Understand Fertilization Basics

To use fertilizers appropriately while saving money and reducing water quality impacts from nutrient runoff, consider the following strategies.

Test your Soil

While it may seem trivial, soil testing is perhaps the most valuable tool for maintaining a sustainable landscape while also protecting the health of our lakes and streams. For many, fertilizing is done on autopilot—twice a year, with one application in spring and another in fall. However, many soils in the Midwest already contain enough phosphorus to support a healthy lawn. One way to find out for sure is to do a soil test. Soil tests can help you understand what nutrients (e.g., phosphorus) are present in the soil and if additional nutrients need to be applied for a particular area in your landscape. Check with your nearest university extension office to find out where testing services are available, or check out the Lawn to Lake Soil Testing Lab map.

Know When to Apply

If your soil test indicates that you need to apply fertilizer, September and November are the two best times to fertilize your lawn. An application of nitrogen fertilizer in the fall promotes good root development, enhances your lawn’s energy reserves, and extends color retention. The benefits will be seen in the spring with earlier green-up, better turf density, and improved tolerance of turf diseases.

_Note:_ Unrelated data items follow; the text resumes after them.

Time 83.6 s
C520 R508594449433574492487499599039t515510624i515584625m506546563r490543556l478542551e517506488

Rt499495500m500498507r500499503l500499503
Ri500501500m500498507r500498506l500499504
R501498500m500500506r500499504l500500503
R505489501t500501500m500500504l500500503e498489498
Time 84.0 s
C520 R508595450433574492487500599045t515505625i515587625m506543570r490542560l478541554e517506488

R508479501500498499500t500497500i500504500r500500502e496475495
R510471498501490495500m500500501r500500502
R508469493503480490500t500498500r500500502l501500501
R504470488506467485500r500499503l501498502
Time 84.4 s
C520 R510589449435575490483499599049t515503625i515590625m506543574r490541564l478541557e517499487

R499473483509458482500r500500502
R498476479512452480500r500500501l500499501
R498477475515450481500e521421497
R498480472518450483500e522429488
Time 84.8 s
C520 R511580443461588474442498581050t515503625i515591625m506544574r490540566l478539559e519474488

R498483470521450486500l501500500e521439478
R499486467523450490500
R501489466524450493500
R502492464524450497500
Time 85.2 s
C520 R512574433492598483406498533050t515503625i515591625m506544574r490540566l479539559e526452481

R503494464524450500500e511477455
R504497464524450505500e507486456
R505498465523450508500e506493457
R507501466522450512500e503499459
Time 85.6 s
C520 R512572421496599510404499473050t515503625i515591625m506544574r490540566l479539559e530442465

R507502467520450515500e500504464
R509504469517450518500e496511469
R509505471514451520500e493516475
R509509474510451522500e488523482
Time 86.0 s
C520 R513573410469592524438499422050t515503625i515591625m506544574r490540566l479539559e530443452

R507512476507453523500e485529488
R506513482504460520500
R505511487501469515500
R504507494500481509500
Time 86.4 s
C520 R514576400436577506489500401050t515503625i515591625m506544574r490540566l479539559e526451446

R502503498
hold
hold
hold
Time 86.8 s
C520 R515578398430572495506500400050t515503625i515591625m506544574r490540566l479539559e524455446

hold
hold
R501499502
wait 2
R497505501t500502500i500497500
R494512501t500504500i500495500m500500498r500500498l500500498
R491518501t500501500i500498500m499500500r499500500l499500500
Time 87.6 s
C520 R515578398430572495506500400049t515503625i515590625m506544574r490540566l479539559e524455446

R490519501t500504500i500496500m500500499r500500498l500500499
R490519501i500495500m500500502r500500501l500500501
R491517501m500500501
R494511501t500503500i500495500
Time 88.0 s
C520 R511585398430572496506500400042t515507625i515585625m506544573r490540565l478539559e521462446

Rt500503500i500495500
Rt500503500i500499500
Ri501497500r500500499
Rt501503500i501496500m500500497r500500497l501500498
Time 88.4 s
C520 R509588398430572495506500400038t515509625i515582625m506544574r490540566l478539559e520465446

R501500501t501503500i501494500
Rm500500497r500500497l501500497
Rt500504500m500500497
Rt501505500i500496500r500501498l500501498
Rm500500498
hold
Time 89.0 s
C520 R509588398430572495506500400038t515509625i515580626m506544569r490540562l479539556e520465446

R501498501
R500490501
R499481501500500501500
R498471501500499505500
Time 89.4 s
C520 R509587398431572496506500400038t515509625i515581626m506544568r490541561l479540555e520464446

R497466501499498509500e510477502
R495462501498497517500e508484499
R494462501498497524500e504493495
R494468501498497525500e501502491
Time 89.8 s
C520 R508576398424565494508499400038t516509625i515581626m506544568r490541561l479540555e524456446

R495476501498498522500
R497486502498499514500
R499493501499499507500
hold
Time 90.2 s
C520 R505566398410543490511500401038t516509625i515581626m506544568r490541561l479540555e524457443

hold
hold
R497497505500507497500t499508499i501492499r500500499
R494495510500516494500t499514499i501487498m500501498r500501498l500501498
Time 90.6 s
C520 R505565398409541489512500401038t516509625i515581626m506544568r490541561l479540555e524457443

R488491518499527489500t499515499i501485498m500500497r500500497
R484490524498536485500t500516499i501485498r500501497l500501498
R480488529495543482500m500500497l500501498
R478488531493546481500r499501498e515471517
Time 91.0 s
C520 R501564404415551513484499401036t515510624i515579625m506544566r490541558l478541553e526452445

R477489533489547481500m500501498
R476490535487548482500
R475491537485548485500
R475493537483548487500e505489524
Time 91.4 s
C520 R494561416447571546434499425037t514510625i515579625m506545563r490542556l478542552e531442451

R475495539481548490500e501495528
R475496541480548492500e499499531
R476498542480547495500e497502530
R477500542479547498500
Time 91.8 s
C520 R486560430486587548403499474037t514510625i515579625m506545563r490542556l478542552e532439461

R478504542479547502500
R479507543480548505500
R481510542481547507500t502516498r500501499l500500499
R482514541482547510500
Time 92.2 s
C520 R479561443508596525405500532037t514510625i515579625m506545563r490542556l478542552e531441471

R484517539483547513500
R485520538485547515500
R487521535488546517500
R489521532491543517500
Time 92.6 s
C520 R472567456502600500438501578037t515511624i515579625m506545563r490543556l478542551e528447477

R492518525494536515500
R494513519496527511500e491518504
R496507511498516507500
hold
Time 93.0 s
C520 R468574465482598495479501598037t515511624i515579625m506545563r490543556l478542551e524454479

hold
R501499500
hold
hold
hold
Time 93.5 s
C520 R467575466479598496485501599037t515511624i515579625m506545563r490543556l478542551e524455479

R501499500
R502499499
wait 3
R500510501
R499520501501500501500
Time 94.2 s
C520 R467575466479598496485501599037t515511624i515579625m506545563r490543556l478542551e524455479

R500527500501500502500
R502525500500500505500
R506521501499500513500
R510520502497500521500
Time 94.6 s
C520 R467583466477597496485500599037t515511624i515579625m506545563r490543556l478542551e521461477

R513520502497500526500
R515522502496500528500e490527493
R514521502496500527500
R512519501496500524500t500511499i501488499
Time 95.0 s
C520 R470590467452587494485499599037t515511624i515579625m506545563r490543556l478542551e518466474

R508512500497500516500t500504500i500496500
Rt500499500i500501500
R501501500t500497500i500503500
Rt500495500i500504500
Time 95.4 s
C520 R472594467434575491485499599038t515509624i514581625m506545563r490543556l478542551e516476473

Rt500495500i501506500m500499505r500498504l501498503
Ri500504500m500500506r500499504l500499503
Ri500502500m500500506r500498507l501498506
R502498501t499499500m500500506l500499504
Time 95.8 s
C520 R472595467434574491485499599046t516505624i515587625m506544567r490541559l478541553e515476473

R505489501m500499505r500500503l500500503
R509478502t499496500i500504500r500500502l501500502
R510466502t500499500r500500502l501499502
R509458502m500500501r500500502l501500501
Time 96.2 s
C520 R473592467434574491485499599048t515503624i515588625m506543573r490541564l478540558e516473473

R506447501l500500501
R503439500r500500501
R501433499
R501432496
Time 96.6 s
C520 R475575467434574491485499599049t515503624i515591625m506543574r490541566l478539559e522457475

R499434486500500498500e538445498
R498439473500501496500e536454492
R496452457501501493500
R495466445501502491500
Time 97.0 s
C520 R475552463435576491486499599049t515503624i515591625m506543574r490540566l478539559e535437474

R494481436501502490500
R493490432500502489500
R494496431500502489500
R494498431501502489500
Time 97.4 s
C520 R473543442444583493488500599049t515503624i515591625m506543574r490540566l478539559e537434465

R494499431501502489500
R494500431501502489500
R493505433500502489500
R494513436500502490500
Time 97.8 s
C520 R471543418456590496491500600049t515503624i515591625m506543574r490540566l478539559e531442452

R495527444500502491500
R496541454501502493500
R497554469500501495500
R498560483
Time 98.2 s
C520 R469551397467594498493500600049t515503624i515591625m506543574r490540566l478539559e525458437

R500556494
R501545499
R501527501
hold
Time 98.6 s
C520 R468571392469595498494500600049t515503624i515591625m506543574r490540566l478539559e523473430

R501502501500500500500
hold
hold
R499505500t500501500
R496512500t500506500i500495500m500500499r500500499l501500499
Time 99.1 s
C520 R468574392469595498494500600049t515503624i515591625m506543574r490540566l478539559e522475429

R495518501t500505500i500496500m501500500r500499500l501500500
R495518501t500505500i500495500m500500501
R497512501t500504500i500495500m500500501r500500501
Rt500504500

Autumnal foliage, fan rake, gloves and pack of fertilizer are on the lawn

The best time of year to fertilize in the upper Midwest is in the fall. | Photo Credit: Shutterstock

For the September application, pick a product that contains some quick and slow-release nitrogen. The September application can be performed any time of the month after the daytime high temperatures are no longer beyond 90°F. The target application rate for this fertilization should be 1.0 pound N/1000 square feet.

The November application timing should be near or after the last mowing of the year, but while the lawn is still green. Typically, there may be a month or more between your last mowing and the time the grass turns brown or goes under snow cover. Generally, the first few weeks of November are when to apply. Research suggests that the nitrogen must be taken up by the plant before winter to be most effective. Therefore, a quick-release (or soluble) nitrogen source such as urea, ammonium nitrate, calcium nitrate, or ammonium sulfate is most effective. The target application rate should be 0.5 to 1.0 pound N/1000 square feet.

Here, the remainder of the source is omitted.